The result gives all the jobs submitted by this user. We see that he has only one. We see its identifier, its status (here, W for waiting, it is waiting to be launched), how much has elapsed since the beginning of its execution (here 0 since it is still waiting) and its characteristics (requested resources, walltime, name, project, type).

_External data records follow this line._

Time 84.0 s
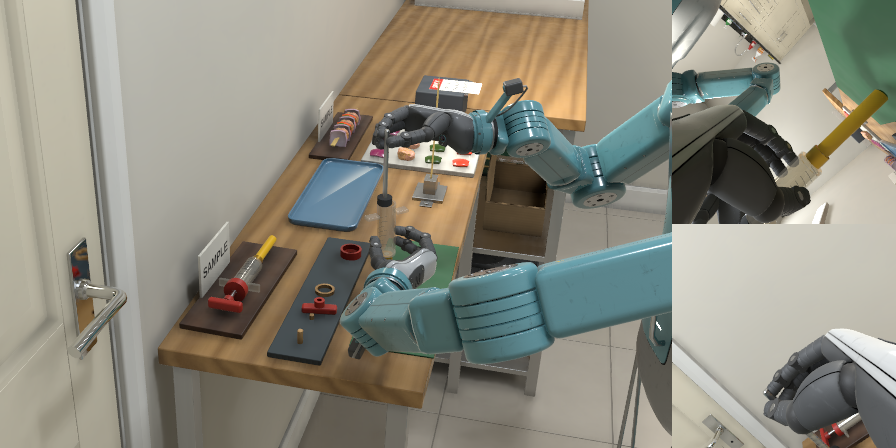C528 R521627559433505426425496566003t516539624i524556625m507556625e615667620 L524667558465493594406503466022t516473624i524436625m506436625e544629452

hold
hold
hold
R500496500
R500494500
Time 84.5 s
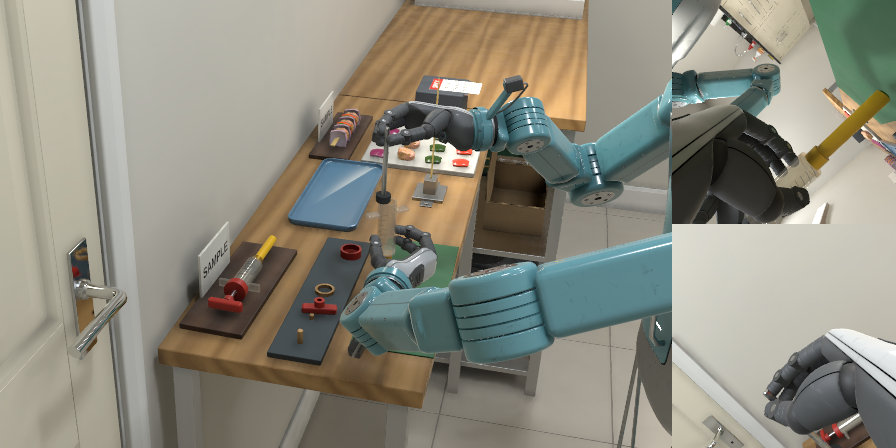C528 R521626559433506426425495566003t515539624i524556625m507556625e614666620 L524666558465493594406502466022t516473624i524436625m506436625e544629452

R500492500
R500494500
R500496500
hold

To know the detailed information of a job, once we have its identifier, we can execute the following command:

bouttier@f-dahu:~$ oarstat -f -j 4936641
Job_Id: 4936641
    job_array_id = 4936641
    job_array_index = 1
    name = Hello_World
    project = admin
    owner = bouttier
    state = Terminated
    wanted_resources = -l "{type = 'default'}/core=1,walltime=0:1:30"
    types = heterogeneous
    dependencies =
    assigned_resources = 1067
    assigned_hostnames = dahu66
    queue = default
    command = dumb.sh
    exit_code = 32512 (127,0,0)
    launchingDirectory = /home/bouttier
    stdout_file = hello_world.out
    stderr_file = hello_world.err
    jobType = PASSIVE
    properties = ((((hasgpu='NO') AND compute = 'YES') AND sequential='YES') AND desktop_computing = 'NO') AND drain='NO'
    reservation = None
    walltime = 0:1:30
    submissionTime = 2019-11-01 16:17:58
    startTime = 2019-11-01 16:18:09
    stopTime = 2019-11-01 16:18:11
    cpuset_name = bouttier_4936641
    initial_request = oarsub -S dumb.sh; #OAR -n Hello_Worl; #OAR -l /core=1,walltime=00:01:3; #OAR --stdout hello_world.ou; #OAR --stderr hello_world.er; #OAR --project admi
    message = R=1,W=0:1:30,J=B,N=Hello_World,P=admin,T=heterogeneous (Karma=0.000,quota_ok)
    scheduledStart = no prediction
    resubmit_job_id = 0
    events =
2019-11-01 16:18:12> SWITCH_INTO_TERMINATE_STATE:[bipbip 4936641] Ask to change the job state

Here, the line state = Terminated tells us that it is now finished.

Deleting a job

If you have started a job and found that there is no need for it to continue (useless calculation, error in the submission script, etc.) you can delete your submission using the oardel command:

bouttier@f-dahu:~$ oarsub -S dumb.sh
[PARALLEL] Small jobs (< 32 cores) restricted to tagged nodes
[ADMISSION RULE] Modify resource description with type constraints
OAR_JOB_ID=4936645
bouttier@f-dahu:~$ oardel 4936645
Deleting the job = 4936645 ...REGISTERED.
The job(s) [ 4936645 ] will be deleted in the near future.

Karma

On a OAR cluster, you can see a karma value when you submit an interactive job, or when you request the status of a job (oarstat -j $JOB_ID) or when you check your accounting data. This is a value used to ensure the fair sharing of resources that we use on each GRICAD cluster. Fair sharing means that the system tries to allow resources to be used with equity among users. The lower your karma, the more likely it is that your job will start before that of a user with a higher karma value. Karma is a function of how much computing time you have requested and actually consumed in the past (during a sliding window, usually a week or two depending on the platform). But note that karma (and the fairsharing algorithm) is only used when the system is full of jobs. Most of the time, the programming is FIFO with backfilling.